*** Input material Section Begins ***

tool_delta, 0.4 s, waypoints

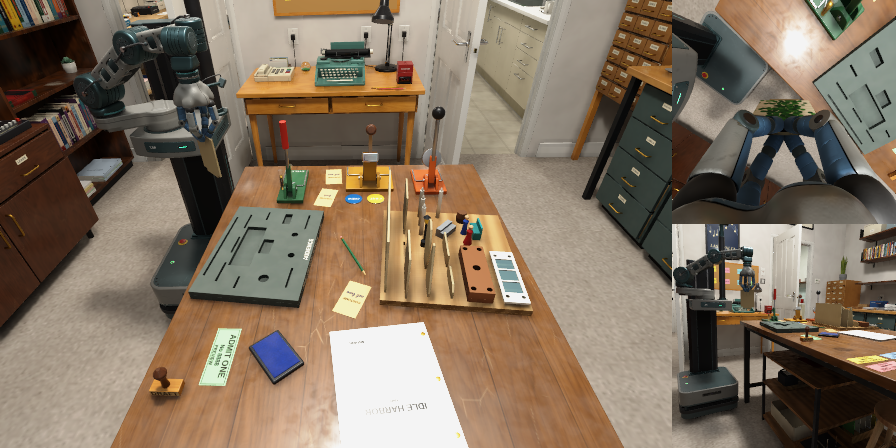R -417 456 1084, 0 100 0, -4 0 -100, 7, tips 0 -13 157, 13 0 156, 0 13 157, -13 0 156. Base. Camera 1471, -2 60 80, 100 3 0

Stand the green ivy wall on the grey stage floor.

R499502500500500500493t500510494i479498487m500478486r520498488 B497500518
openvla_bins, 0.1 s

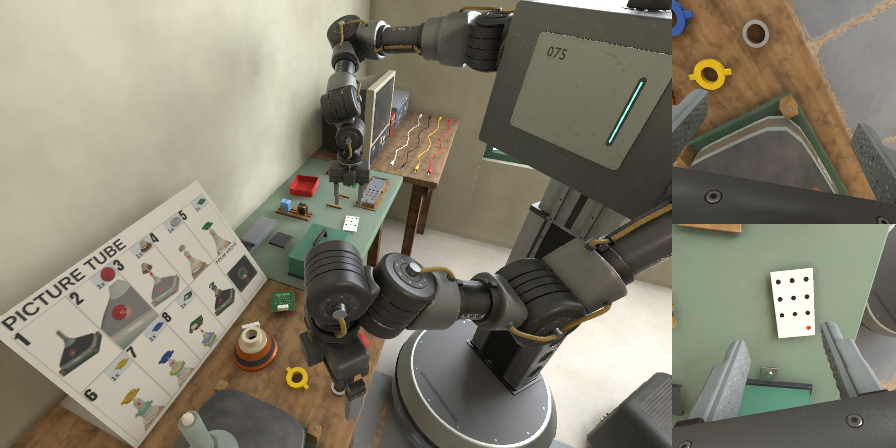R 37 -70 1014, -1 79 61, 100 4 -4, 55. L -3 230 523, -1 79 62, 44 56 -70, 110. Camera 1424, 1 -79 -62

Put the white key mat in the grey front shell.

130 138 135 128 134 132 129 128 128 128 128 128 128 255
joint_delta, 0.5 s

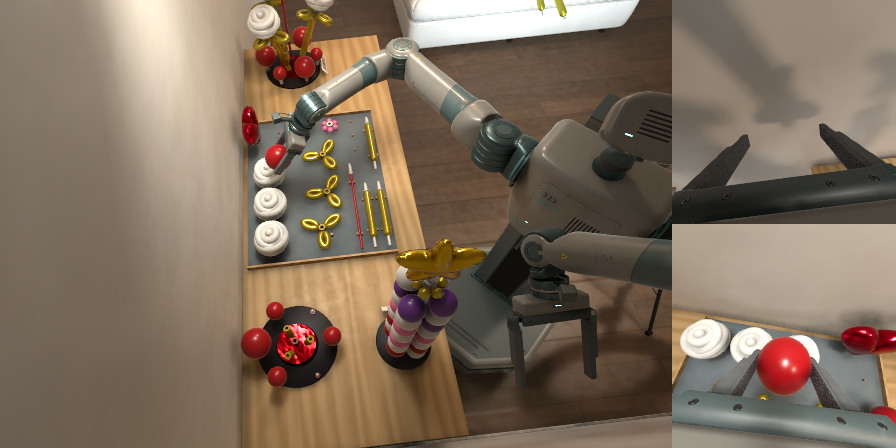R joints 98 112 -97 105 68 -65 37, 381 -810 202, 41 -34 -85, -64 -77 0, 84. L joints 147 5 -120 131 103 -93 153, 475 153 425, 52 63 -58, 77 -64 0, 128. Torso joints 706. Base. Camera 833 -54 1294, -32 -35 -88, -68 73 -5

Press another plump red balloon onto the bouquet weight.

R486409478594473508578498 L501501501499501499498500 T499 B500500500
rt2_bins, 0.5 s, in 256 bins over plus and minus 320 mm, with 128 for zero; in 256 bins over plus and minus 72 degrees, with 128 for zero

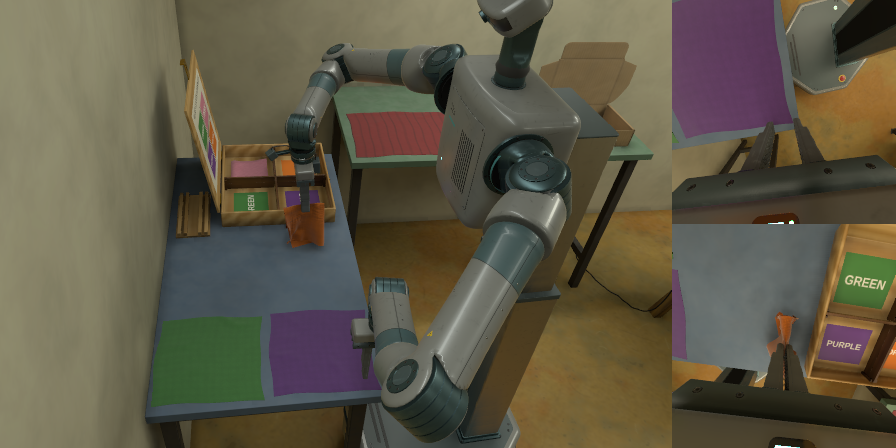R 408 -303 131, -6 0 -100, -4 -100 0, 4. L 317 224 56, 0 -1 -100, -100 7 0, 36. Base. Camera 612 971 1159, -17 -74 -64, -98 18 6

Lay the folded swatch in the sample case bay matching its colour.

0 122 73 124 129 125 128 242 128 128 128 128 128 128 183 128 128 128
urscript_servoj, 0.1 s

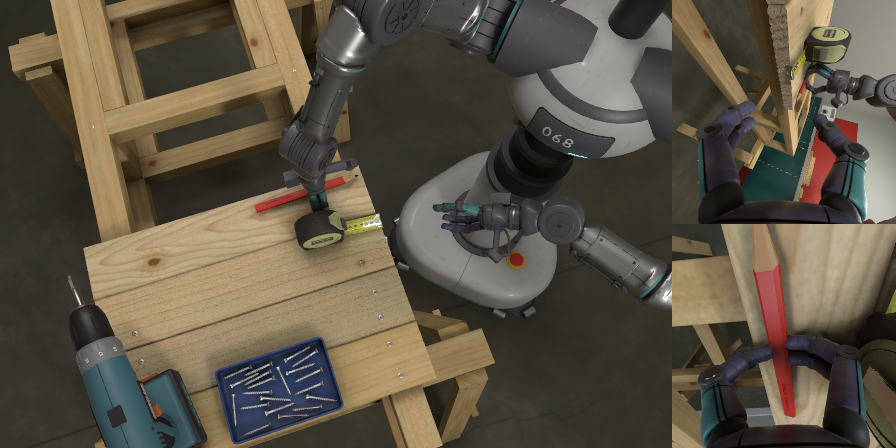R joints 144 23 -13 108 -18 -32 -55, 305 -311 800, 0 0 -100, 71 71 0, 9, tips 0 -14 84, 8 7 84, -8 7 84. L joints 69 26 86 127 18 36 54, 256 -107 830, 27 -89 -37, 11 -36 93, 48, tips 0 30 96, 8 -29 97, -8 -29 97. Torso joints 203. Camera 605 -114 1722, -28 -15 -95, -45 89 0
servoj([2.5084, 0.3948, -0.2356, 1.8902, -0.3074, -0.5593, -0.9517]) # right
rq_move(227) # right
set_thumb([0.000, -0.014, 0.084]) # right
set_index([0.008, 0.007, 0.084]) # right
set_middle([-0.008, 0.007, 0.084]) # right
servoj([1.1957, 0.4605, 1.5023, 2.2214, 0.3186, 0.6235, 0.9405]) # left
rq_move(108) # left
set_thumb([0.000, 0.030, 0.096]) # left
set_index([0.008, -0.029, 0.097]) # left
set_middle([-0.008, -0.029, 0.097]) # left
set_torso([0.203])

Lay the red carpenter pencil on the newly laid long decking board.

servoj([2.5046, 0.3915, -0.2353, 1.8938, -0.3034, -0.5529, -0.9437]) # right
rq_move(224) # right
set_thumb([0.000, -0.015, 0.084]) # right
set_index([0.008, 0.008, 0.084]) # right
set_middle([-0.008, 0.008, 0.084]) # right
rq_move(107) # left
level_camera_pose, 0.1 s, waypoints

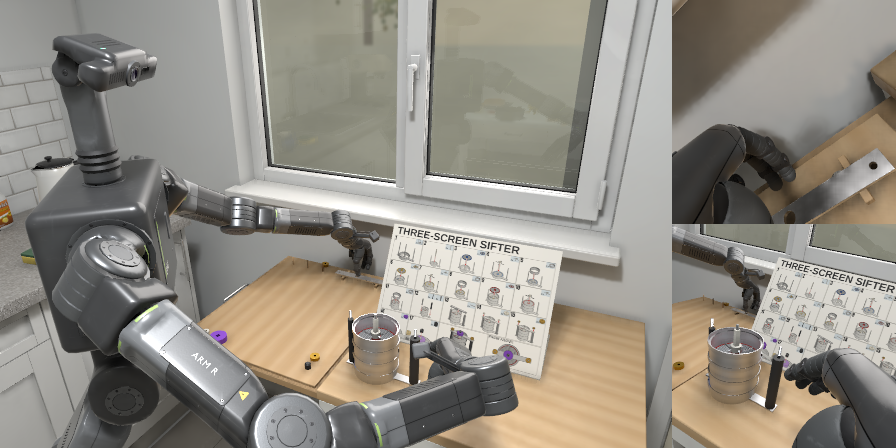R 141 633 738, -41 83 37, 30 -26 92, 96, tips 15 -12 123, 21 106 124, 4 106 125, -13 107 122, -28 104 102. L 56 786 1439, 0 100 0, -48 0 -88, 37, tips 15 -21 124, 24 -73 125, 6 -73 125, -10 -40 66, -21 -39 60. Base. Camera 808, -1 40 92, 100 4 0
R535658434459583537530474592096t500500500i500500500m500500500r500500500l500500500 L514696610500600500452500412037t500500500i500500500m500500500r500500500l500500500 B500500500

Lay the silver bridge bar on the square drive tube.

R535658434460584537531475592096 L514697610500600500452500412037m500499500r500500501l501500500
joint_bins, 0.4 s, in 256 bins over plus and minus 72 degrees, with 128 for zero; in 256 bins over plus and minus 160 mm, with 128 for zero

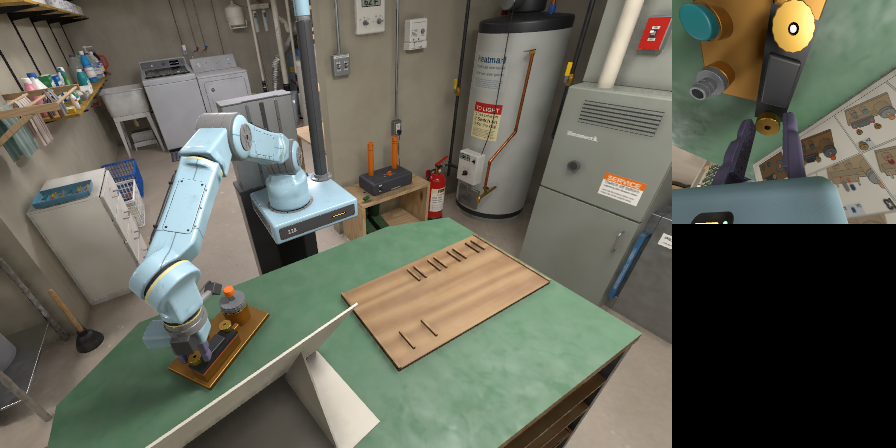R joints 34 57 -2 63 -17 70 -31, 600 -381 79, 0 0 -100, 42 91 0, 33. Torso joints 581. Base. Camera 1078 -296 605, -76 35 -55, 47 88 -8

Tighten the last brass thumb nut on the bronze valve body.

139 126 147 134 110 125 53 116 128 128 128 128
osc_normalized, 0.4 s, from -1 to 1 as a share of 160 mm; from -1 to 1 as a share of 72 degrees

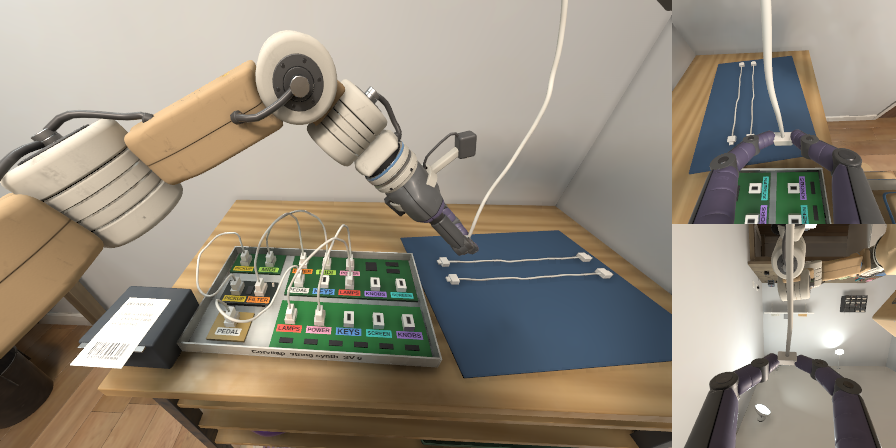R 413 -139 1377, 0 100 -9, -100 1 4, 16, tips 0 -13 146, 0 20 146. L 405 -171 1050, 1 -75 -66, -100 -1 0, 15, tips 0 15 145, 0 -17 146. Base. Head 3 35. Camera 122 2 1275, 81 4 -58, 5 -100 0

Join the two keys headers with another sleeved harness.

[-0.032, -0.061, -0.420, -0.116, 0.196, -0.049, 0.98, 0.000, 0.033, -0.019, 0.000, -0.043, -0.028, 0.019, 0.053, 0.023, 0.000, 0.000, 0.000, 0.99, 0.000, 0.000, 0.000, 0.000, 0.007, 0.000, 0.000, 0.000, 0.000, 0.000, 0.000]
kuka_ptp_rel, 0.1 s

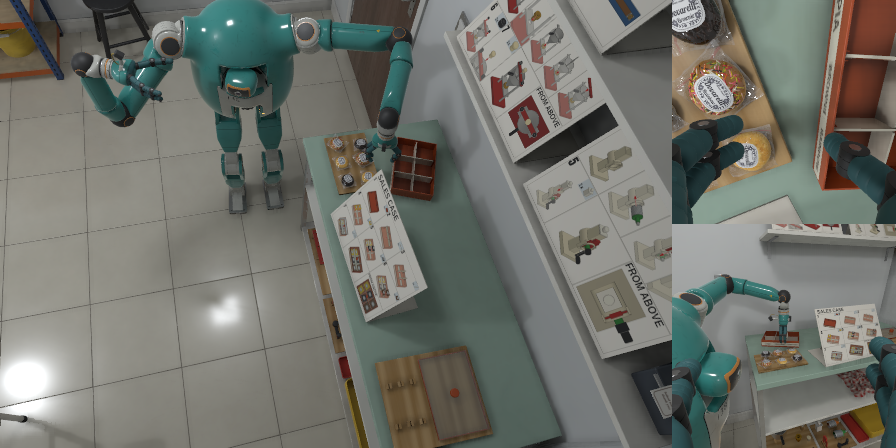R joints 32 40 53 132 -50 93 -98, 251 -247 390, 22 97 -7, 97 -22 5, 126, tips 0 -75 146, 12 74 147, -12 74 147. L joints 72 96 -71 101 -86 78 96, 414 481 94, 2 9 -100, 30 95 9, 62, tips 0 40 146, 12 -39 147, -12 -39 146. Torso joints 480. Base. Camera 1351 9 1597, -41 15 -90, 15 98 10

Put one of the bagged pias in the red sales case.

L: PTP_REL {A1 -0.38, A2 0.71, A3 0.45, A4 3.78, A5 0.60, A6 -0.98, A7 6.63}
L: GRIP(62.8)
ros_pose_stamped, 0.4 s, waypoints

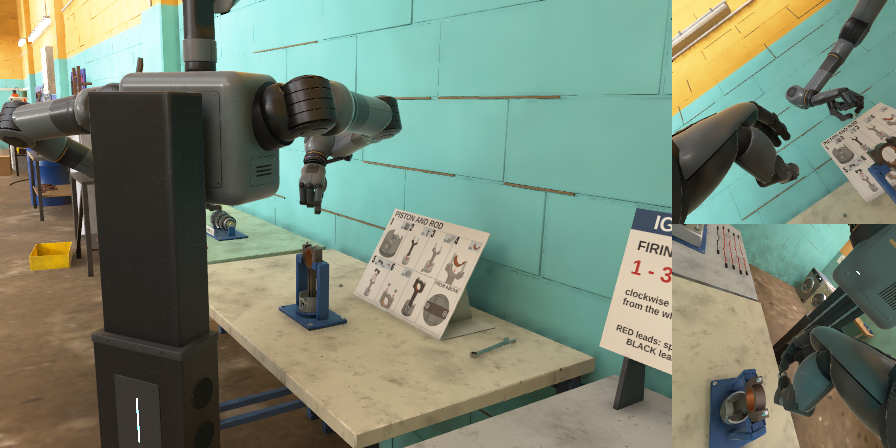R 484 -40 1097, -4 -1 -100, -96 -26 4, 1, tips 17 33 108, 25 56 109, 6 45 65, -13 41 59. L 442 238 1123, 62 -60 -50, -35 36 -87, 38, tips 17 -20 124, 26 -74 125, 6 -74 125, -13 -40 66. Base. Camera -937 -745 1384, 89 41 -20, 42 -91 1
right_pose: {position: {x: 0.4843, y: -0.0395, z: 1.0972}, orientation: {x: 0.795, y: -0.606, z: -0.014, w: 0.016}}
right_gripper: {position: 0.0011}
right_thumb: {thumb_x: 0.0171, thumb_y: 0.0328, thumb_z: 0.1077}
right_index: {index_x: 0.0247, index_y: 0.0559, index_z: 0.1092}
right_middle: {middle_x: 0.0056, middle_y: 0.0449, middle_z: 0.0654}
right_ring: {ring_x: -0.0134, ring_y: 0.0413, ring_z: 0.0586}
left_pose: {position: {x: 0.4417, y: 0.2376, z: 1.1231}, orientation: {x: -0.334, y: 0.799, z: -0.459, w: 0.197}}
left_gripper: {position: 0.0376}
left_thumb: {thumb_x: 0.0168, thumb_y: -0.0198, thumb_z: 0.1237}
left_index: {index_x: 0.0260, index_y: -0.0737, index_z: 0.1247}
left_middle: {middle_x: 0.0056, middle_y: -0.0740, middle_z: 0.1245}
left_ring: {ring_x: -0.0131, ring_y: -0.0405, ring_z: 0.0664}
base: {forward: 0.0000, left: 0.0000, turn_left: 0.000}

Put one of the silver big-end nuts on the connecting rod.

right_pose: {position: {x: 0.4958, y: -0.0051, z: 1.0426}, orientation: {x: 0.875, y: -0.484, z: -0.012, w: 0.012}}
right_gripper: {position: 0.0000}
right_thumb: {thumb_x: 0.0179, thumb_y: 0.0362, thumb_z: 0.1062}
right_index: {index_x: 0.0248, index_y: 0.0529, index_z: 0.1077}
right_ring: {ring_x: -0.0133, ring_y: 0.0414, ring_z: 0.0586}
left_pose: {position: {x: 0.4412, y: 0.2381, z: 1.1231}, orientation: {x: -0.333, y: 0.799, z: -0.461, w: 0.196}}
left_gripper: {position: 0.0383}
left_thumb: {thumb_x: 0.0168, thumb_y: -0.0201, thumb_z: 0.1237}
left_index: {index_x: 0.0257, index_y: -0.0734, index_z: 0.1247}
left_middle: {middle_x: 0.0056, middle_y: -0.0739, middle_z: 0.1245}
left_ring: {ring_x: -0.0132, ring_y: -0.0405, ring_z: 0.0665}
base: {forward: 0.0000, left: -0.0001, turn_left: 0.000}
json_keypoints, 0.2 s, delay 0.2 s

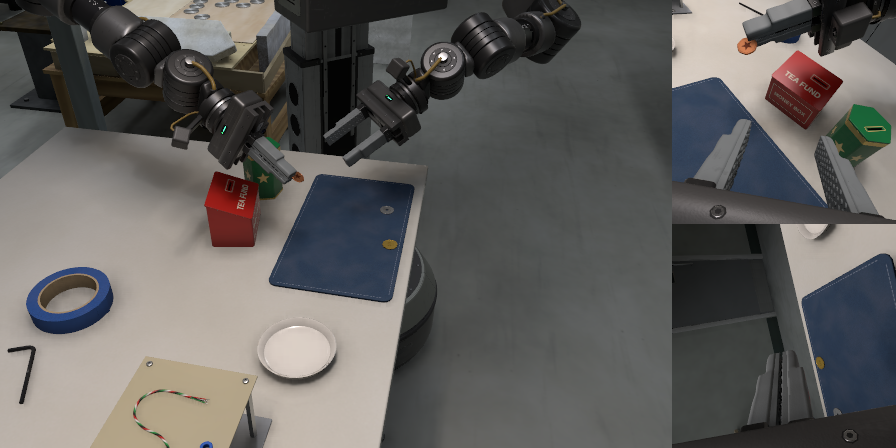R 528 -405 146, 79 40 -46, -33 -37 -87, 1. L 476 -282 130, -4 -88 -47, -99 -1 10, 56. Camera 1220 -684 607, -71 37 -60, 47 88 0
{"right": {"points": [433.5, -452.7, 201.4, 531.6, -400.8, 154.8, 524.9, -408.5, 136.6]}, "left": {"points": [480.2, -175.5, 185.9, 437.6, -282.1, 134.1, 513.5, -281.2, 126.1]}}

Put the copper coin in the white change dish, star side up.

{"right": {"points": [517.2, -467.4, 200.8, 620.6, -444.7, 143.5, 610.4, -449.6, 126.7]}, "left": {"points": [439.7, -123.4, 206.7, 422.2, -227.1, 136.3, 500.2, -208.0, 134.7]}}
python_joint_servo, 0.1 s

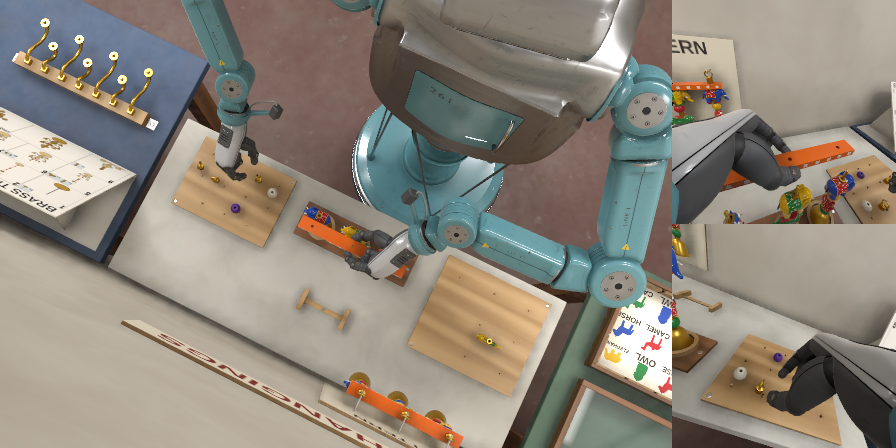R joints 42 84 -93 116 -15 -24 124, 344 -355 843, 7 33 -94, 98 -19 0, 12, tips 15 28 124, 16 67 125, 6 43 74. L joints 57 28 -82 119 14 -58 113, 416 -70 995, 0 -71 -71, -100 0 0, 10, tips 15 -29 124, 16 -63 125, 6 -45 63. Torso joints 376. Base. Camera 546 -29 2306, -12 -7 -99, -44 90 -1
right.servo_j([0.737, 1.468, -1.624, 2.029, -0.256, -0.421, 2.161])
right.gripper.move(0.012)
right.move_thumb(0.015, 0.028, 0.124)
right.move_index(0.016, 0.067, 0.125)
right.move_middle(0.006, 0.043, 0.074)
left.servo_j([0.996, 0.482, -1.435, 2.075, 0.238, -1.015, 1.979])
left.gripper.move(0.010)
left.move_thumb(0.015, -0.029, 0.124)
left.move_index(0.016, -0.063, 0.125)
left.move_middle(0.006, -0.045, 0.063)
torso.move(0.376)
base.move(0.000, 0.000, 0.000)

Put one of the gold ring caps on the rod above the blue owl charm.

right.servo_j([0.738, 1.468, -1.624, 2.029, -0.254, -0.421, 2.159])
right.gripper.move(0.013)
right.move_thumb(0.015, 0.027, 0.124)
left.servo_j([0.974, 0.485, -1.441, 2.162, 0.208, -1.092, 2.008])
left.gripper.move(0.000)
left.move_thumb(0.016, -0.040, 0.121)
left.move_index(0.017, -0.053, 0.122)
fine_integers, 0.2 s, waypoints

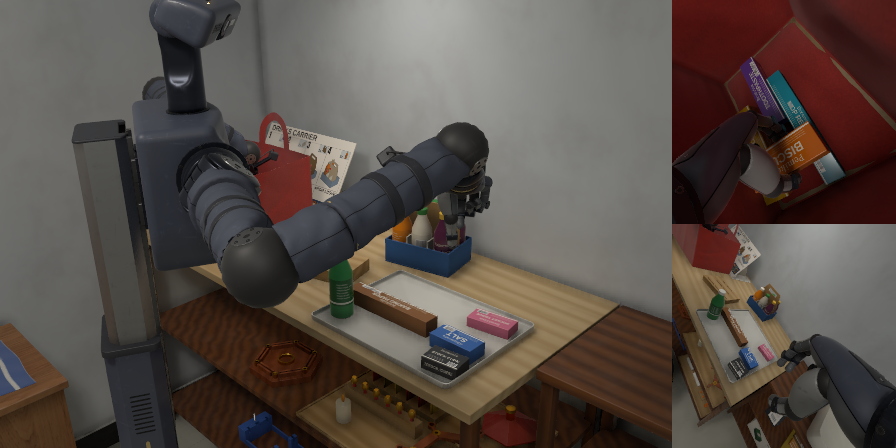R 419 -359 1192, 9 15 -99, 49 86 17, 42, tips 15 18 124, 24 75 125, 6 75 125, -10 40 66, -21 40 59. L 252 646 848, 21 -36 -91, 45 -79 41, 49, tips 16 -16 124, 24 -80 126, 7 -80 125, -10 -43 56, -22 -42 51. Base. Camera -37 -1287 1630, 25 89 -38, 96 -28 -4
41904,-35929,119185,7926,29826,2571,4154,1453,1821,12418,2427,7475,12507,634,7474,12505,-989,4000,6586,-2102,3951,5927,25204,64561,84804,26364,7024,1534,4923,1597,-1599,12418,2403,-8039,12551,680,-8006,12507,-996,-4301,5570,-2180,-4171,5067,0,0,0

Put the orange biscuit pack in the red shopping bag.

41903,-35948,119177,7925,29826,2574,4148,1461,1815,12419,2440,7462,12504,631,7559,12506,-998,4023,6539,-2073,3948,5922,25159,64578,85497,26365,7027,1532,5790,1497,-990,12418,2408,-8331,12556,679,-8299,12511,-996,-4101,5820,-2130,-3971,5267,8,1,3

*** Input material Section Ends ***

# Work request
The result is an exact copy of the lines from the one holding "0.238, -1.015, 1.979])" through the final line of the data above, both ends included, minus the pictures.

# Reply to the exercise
left.servo_j([0.996, 0.482, -1.435, 2.075, 0.238, -1.015, 1.979])
left.gripper.move(0.010)
left.move_thumb(0.015, -0.029, 0.124)
left.move_index(0.016, -0.063, 0.125)
left.move_middle(0.006, -0.045, 0.063)
torso.move(0.376)
base.move(0.000, 0.000, 0.000)

Put one of the gold ring caps on the rod above the blue owl charm.

right.servo_j([0.738, 1.468, -1.624, 2.029, -0.254, -0.421, 2.159])
right.gripper.move(0.013)
right.move_thumb(0.015, 0.027, 0.124)
left.servo_j([0.974, 0.485, -1.441, 2.162, 0.208, -1.092, 2.008])
left.gripper.move(0.000)
left.move_thumb(0.016, -0.040, 0.121)
left.move_index(0.017, -0.053, 0.122)
fine_integers, 0.2 s, waypoints

R 419 -359 1192, 9 15 -99, 49 86 17, 42, tips 15 18 124, 24 75 125, 6 75 125, -10 40 66, -21 40 59. L 252 646 848, 21 -36 -91, 45 -79 41, 49, tips 16 -16 124, 24 -80 126, 7 -80 125, -10 -43 56, -22 -42 51. Base. Camera -37 -1287 1630, 25 89 -38, 96 -28 -4
41904,-35929,119185,7926,29826,2571,4154,1453,1821,12418,2427,7475,12507,634,7474,12505,-989,4000,6586,-2102,3951,5927,25204,64561,84804,26364,7024,1534,4923,1597,-1599,12418,2403,-8039,12551,680,-8006,12507,-996,-4301,5570,-2180,-4171,5067,0,0,0

Put the orange biscuit pack in the red shopping bag.

41903,-35948,119177,7925,29826,2574,4148,1461,1815,12419,2440,7462,12504,631,7559,12506,-998,4023,6539,-2073,3948,5922,25159,64578,85497,26365,7027,1532,5790,1497,-990,12418,2408,-8331,12556,679,-8299,12511,-996,-4101,5820,-2130,-3971,5267,8,1,3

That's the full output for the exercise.